Week 10.b.
CS 5600
11/12 2021

On the board
------------

1. I/O, continued
2. device drivers
3. Synchronous vs. async I/O
4. Disks

-------------------------------------------------------

Admin:

-- power pose
  -- Body language affects how others see us, but it may also change how we see
  ourselves. Social psychologist Amy Cuddy argues that "power posing" --
  standing in a posture of confidence, even when we don't feel confident -- can
  boost feelings of confidence, and might have an impact on our chances for success.
  -- TED talk: 
    https://www.ted.com/talks/amy_cuddy_your_body_language_may_shape_who_you_are?language=en#t-1307

---------

1. I/O, continued

    (last time)
    - I/O architecture

    - PMIO/MMIO

    ** Polling vs. interrupts

        Polling: check back periodically 

            kernel...

           - ... sent a packet? Periodically ask the card when the buffer is
             free.

           - ... waiting for a packet? Periodically ask whether there is
             data

           - ... did Disk I/O? Periodically ask whether the disk is done.

            Disadvantages: wasted CPU cycles

        Interrupts:

          Recall interrupts:
            -- three ways to trap to kernel: syscall, exceptions and interrupts
            -- CPU scheduling, for preemptive scheduler, timer interrupt
            -- page faults: how CPU+OS handle interrupts
              --(OS configures) registering handlers in IDT (interrupt descriptor table)
              --(CPU executes) when meeting interrupts, CPU transfer control to handlers

          The device interrupts the CPU when its status
          changes (for example, data is ready, or data is fully written).

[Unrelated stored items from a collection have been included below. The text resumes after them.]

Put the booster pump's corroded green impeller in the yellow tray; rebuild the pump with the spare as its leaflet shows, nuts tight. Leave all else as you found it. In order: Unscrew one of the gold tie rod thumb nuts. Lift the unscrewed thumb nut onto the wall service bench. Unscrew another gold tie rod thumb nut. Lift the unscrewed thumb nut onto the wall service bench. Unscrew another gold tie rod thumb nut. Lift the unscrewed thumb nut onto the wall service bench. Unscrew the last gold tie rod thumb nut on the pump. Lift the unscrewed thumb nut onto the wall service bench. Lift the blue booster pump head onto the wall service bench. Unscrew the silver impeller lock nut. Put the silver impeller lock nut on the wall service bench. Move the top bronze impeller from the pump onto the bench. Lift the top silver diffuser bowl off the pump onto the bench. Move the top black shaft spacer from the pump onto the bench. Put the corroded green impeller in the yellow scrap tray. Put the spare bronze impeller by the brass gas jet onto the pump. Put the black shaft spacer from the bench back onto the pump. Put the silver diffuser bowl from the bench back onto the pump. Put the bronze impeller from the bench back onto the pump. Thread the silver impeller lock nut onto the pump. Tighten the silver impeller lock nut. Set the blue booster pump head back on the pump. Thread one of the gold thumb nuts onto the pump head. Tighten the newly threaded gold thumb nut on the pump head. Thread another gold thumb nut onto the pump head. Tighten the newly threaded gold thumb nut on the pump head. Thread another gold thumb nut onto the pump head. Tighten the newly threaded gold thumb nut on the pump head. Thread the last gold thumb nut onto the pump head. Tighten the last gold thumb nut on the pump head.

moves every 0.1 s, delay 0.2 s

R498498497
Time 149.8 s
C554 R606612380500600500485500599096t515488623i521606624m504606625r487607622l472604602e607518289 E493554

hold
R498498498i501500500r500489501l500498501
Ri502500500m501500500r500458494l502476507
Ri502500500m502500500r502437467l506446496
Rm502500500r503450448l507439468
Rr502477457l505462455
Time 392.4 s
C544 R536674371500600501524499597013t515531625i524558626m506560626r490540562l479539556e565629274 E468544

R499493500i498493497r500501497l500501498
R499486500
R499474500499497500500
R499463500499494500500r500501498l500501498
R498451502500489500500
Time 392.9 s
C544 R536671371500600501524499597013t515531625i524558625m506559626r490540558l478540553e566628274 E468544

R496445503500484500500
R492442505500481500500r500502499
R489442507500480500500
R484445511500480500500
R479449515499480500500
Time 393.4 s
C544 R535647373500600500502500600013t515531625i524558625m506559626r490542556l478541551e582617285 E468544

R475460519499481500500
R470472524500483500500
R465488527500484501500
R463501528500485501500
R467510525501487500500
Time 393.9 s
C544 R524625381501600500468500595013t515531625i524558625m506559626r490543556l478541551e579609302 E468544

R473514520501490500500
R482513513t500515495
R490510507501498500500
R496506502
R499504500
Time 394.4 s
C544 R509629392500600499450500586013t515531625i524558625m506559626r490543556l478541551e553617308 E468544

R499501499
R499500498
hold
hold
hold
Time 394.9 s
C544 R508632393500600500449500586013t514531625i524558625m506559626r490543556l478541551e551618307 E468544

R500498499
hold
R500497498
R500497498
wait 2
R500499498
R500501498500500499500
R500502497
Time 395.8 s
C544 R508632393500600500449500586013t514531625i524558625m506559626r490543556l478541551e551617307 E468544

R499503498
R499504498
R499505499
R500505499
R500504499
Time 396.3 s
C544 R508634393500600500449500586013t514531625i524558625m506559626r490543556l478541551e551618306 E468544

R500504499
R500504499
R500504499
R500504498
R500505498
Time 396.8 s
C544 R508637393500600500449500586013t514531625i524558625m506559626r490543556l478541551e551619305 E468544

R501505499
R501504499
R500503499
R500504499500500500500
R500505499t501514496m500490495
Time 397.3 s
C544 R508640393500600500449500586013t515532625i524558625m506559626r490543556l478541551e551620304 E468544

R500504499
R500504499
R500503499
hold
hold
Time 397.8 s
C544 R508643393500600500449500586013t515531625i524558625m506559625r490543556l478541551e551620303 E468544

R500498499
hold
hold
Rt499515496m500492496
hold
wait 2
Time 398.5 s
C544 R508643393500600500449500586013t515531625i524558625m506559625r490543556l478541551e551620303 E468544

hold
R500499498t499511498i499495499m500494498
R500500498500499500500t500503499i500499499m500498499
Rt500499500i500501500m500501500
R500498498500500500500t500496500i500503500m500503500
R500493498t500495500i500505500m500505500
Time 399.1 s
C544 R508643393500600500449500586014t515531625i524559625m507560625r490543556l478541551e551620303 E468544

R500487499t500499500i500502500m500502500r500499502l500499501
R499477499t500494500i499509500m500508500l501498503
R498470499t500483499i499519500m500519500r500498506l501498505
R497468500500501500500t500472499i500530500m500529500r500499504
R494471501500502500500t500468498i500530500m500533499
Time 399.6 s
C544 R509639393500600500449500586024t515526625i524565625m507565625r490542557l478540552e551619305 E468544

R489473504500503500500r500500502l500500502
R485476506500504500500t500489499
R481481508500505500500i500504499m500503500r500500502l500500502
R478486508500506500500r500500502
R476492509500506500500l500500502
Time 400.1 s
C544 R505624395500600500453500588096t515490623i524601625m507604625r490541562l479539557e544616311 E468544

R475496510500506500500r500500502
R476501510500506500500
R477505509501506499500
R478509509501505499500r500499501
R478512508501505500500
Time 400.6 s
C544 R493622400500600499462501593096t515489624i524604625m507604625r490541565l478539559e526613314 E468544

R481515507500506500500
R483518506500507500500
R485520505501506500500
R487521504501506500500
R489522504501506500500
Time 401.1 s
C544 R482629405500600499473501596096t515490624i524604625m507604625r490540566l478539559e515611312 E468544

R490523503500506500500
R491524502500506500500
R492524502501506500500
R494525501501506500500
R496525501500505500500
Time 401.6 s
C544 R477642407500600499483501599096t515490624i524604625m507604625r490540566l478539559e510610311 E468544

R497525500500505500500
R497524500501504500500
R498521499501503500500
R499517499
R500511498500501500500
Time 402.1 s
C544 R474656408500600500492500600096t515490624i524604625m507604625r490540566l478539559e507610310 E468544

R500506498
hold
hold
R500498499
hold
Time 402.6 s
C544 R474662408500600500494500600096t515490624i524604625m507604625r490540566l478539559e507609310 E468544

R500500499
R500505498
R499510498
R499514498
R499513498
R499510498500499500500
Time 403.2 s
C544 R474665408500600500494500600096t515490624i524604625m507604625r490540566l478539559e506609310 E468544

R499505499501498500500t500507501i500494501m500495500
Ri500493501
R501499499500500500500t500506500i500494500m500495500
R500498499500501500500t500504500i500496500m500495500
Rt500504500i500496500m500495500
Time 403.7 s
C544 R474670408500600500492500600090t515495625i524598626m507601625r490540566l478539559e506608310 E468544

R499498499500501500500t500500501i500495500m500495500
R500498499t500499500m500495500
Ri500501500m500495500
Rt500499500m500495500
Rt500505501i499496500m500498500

          This is what most general-purpose OSes do. There is a
          disadvantage, however. This could come up if you need to
          build a high-performance system.

          Namely: If interrupt rate is high, then the computer can
          spend a lot of time handling interrupts (interrupts are
          expensive because they generate a context switch, and the
          interrupt handler runs at high priority).

              --> in the worst case, you can get *receive livelock*
              where you spend 100% of time in an interrupt handler but no
              work gets done.

        How to design systems given these tradeoffs? Start with
        interrupts. If you notice that your system is slowing down
        because of livelock, then switch to polling. If polling is chewing
        up too many cycles, then move towards an adaptive switching
        between interrupts and polling. (But of course, never optimize
        until you actually know what the problem.) A classic reference
        on this subject is the paper 
            "Eliminating Receive Livelock in an Interrupt-driven
            Kernel", by Mogul and Ramakrishnan, 1996.

        We have just seen two approaches to synchronizing with
        hardware:

            polling
            interrupts

        Notice that they are mostly about communicating device status.
        How about data transfer?
        (by "mostly",  I mean gettting/setting status/commands don't have a
        clear difference from "data transfer"---status/commands are
        bits as well!)

    ** DMA vs. programmed I/O

        Programmed I/O: what we have been seeing in the handout
        so far: CPU writes data directly to device, and reads data
        directly from device.

    DMA: better way for large and frequent transfers

        CPU (really, device driver programmer) places some buffers
        in main memory.

        Tells device where the buffers are

        Then "pokes" the device by writing to register

            Then device uses *DMA* (direct memory access) to read or
            write the buffers,

            The CPU can poll to see if the DMA completed (or the device
            can interrupt the CPU when done).

            [rough picture:
           buffer descriptor list
           <metadata> --> [  buf ]
           <metadata> --> [  buf ]
           ....
            ]

        DMA process is managed by a hardware known as a DMA controller (DMAC).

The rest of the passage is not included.